Admiral is an extension of vRealize Automation 7.2 and it adds container support to vRealize Automation. You can find additional information about it here.
However, given Admiral has been developed independently and can be instantiated standalone, VMware decided to add Admiral to the vSphere Integrated Containers product.
Given that with VIC Engine we are leveraging the very robust vSphere features to schedule “ContainerVMs” on top of hypervisor hosts, we are not leveraging all the capabilities that Admiral provides in a scenario where you are using Linux Docker hosts on top of which you instantiate containers. However, we leverage a lot of Admiral features in the context of vSphere Integrated Containers including providing a user interface for Virtual Container Hosts consumption and the capability of composing multi-container applications to be deployed as a single entity.

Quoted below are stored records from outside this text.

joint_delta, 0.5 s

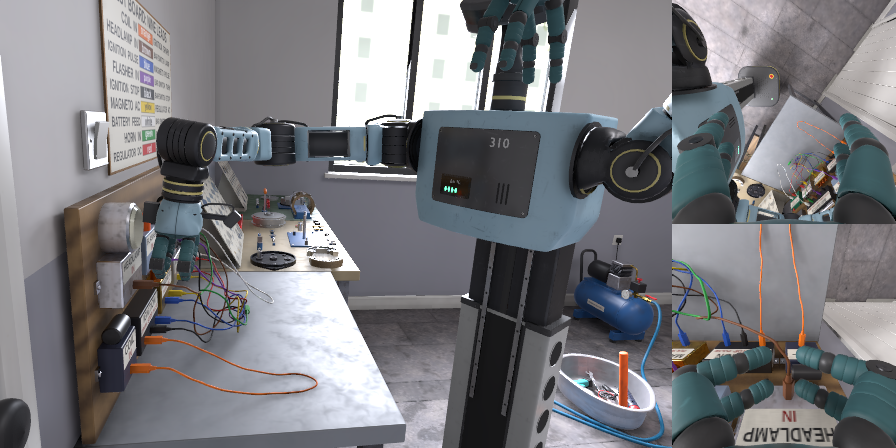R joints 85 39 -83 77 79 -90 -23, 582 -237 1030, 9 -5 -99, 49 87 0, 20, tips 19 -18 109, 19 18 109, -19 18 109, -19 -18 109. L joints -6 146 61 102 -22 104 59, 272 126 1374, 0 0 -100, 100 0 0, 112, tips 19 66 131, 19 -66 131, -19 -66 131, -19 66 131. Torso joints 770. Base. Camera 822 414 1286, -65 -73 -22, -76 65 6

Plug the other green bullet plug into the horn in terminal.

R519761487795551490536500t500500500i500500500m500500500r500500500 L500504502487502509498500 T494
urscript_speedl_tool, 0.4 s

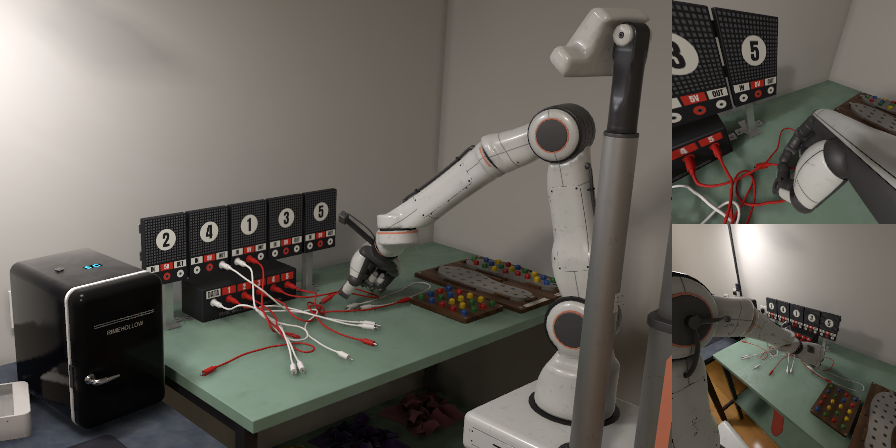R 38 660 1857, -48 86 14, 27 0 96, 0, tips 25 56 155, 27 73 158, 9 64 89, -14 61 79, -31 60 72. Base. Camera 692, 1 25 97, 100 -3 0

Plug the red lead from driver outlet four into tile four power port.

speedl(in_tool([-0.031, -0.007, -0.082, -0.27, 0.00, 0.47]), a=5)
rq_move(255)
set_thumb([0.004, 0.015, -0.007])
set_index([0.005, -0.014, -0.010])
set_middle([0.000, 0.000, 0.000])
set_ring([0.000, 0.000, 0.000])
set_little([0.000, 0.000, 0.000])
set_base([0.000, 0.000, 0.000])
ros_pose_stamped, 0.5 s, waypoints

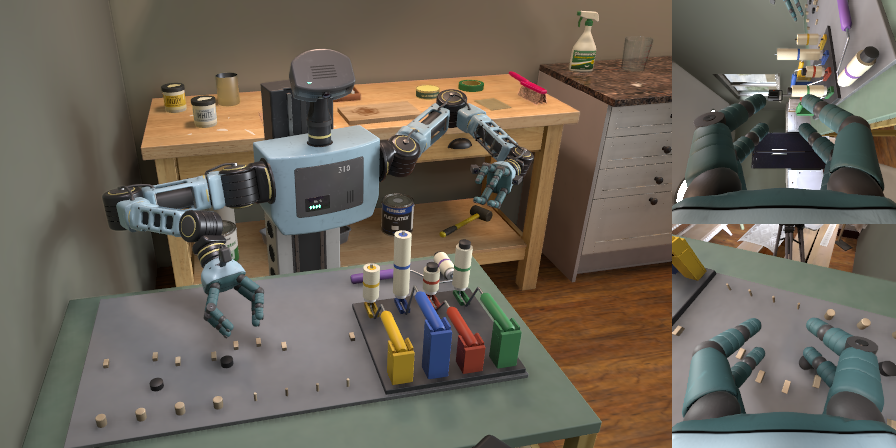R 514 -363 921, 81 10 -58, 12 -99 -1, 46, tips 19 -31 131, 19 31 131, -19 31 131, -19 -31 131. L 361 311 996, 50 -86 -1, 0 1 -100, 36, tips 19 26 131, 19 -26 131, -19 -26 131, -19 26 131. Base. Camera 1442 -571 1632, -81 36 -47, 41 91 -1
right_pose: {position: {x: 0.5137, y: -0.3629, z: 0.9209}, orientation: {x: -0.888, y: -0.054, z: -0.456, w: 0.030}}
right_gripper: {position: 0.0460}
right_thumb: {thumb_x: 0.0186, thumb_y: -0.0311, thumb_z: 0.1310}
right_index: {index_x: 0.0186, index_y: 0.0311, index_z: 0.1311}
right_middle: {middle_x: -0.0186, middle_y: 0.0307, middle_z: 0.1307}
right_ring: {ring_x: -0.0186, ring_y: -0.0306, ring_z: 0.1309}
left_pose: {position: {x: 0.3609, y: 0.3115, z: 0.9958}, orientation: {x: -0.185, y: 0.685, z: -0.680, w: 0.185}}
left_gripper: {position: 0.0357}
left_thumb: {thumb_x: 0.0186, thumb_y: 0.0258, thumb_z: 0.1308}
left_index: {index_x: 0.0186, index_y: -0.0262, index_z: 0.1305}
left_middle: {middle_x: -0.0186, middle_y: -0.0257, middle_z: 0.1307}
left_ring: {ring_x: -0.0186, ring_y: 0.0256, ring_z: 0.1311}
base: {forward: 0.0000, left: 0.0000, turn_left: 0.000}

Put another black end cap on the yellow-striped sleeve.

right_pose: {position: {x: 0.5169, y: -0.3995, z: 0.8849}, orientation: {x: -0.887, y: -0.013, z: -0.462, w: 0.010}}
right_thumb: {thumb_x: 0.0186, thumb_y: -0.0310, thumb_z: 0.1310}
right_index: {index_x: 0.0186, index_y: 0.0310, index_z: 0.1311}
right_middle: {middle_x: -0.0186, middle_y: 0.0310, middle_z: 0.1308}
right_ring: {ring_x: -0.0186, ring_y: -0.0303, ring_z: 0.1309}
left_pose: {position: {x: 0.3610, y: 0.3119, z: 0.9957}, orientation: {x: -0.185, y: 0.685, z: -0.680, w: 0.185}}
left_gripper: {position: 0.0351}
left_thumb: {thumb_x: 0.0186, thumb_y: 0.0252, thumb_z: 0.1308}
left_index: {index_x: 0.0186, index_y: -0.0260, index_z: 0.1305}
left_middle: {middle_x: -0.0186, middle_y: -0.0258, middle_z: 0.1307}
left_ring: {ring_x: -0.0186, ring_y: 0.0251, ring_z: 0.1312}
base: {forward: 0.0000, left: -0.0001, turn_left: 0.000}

You can access the public Admiral Github repo here. As a reminder, Admiral is still considered Beta as part of vSphere Integrated Containers.
See vSphere Integrated Containers in action
Now that we talked about the technologies that comprise vSphere Integrated Conatiners, it is time to see them in action. This video shows how to use together the three technologies discussed above.
** Admiral has not been GAed yet so support for Admiral, as part of vSphere Integrated Container, is limited to the level of support we provide for Beta software.